Wednesday, March 21, 2018

Evanston: fragmented

        Evening.
        I’m sitting before the lit fireplace.  
        Carol is in California for a couple of days on business.
        I was listening to Leonard Cohen’s final album, YOU WANT IT DARKER, recorded during the last year of his life as he was dying.  His voice is pretty much gone.  He speaks the words.  But I think it is one of his best.
        I am feeling fragmented:  Carol, GANNET, this condo, the one in Hilton Head.  And then I realized that fragmented is my normal state.  Perhaps the normal state of all of us almost always.
        Fragmented is not necessarily bad, if you can keep the core together.
        I have usually been fragmented by the love of solitude and the love of women without regret or by living where I did not want to be with regret.  If given the choice, I would not have been born in Saint Louis or spent most of the first two decades of my life there.  Or lived in Boston or Evanston.
        When I think back there may have been only one period when I was not fragmented and that was from when I left San Diego on November 2, 1974, in EGREGIOUS on my first attempt at Cape Horn until whatever date in March, 1976, when I met Suzanne in Auckland, New Zealand.  
        A year and a half out of seventy-six.
        On November 2, 1974, I left behind on the dock three women.  All beautiful, intelligent, charming and sexy.  They knew of one another.  For the preceding year I spent two nights a week with each and had Sunday to myself.  One was the woman I most regret not having married.  She and I were together off and on for seven years, but the timing was wrong.  Another was a Philippine/American of doe like grace.   And the third was an ex-wife with whom I shared great sex and a liking for classical music.  You would think that would be enough, but it wasn’t.
        They were all woman any man would desire, but I left them.  And I lost them.

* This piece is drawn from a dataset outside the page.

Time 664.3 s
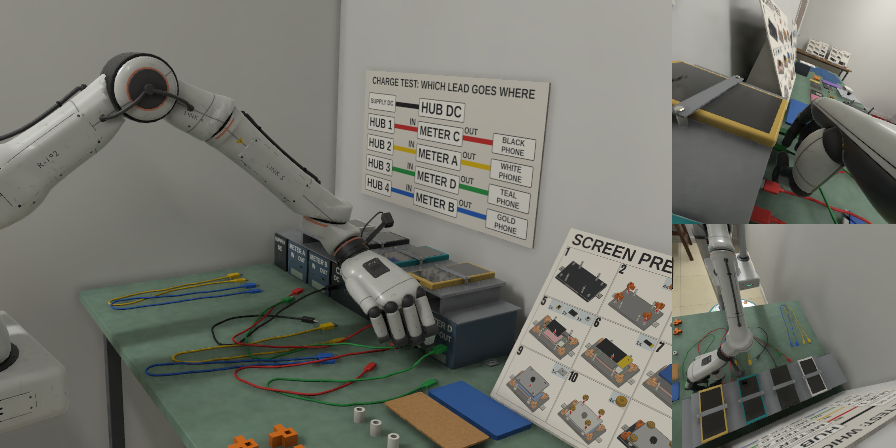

        As I wrote in STORM PASSAGE, that voyage was a matter of life and death--but then all of my voyages have been.  More it was a proving of Webb Chiles to Webb Chiles that he was what he thought he was.  And for that year and a half I was unfragmented.  Made pure sprit oddly by putting my flesh on the line.
        I am fragmented now more than I like to be.   
        If I live long enough to see Carol retire, life may become simpler again.